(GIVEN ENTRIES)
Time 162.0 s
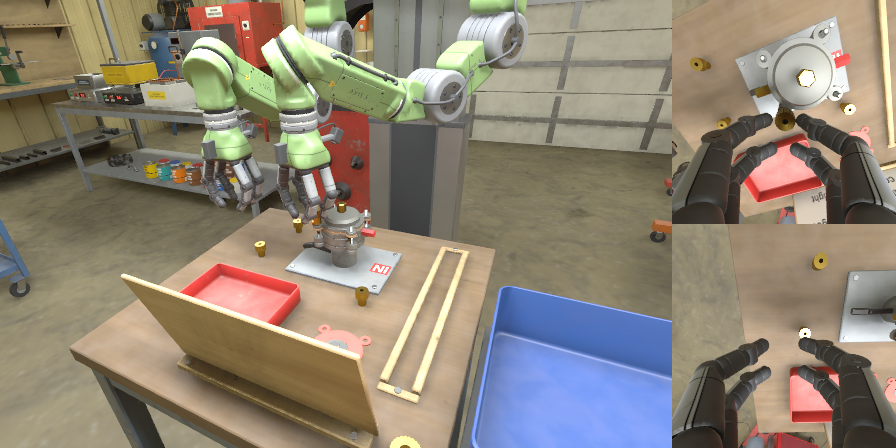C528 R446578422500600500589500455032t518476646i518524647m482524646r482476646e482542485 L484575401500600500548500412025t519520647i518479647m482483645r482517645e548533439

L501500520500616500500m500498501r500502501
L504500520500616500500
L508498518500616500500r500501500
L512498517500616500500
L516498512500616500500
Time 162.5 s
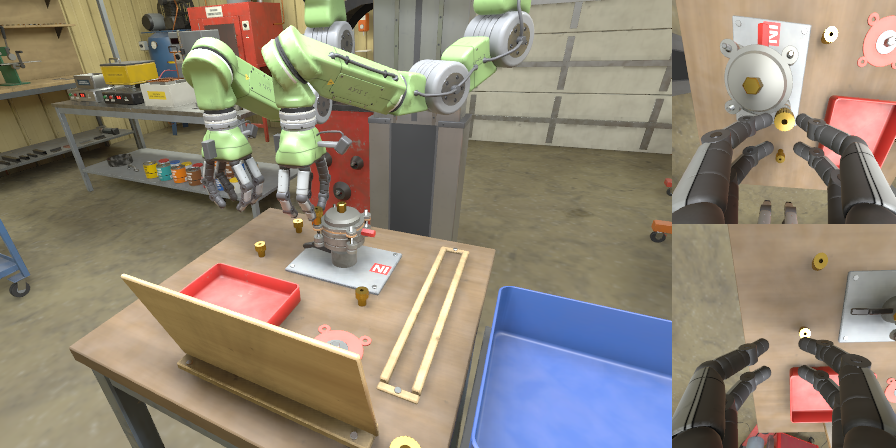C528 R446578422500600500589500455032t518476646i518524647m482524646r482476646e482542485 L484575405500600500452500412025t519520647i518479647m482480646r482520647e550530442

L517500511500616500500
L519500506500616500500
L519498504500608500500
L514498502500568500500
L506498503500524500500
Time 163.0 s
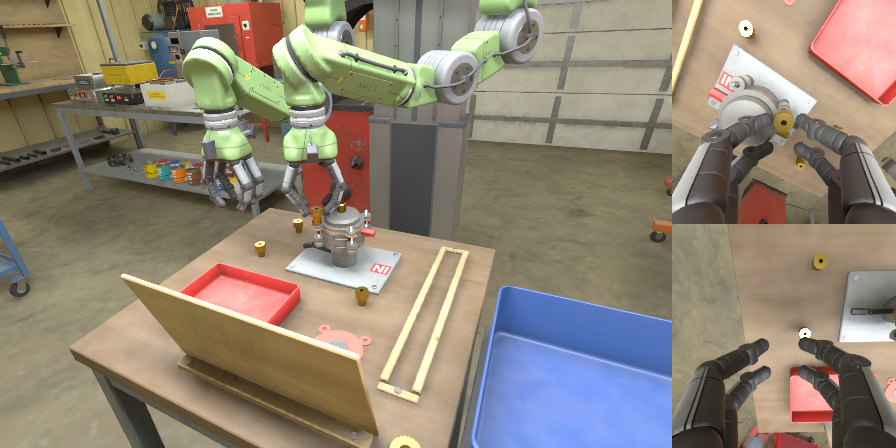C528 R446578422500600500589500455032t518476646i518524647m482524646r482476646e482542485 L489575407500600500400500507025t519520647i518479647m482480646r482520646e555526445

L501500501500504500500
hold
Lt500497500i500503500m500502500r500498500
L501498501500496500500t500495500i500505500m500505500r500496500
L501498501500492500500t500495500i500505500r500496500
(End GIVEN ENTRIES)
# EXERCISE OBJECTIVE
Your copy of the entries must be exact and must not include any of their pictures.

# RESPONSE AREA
Time 162.0 s
C528 R446578422500600500589500455032t518476646i518524647m482524646r482476646e482542485 L484575401500600500548500412025t519520647i518479647m482483645r482517645e548533439

L501500520500616500500m500498501r500502501
L504500520500616500500
L508498518500616500500r500501500
L512498517500616500500
L516498512500616500500
Time 162.5 s
C528 R446578422500600500589500455032t518476646i518524647m482524646r482476646e482542485 L484575405500600500452500412025t519520647i518479647m482480646r482520647e550530442

L517500511500616500500
L519500506500616500500
L519498504500608500500
L514498502500568500500
L506498503500524500500
Time 163.0 s
C528 R446578422500600500589500455032t518476646i518524647m482524646r482476646e482542485 L489575407500600500400500507025t519520647i518479647m482480646r482520646e555526445

L501500501500504500500
hold
Lt500497500i500503500m500502500r500498500
L501498501500496500500t500495500i500505500m500505500r500496500
L501498501500492500500t500495500i500505500r500496500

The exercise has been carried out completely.